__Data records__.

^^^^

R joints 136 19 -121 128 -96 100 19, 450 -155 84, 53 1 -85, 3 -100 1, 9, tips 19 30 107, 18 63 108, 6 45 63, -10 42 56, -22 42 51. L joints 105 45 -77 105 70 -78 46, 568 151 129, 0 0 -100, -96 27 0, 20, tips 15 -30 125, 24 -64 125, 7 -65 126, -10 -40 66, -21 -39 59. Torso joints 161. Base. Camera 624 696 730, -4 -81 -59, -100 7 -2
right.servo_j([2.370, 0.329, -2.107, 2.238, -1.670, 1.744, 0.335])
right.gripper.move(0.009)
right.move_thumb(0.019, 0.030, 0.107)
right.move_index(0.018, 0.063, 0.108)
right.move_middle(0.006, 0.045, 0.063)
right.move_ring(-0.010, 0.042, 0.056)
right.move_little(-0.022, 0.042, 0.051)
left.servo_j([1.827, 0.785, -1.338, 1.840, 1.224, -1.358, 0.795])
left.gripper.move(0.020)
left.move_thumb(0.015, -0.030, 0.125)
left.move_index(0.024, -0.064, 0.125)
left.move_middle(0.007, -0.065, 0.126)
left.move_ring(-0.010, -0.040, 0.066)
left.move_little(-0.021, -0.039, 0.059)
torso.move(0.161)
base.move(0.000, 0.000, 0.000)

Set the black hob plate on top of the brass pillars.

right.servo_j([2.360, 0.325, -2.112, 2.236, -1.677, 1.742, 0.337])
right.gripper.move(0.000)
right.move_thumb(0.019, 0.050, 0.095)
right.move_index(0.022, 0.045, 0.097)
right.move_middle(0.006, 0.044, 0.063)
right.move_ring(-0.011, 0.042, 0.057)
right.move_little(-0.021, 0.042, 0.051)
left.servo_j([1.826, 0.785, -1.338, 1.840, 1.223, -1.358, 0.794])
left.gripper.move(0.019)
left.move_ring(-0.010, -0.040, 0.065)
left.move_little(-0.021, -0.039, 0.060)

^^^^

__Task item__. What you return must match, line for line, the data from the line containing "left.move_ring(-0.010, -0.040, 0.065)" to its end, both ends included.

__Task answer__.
left.move_ring(-0.010, -0.040, 0.065)
left.move_little(-0.021, -0.039, 0.060)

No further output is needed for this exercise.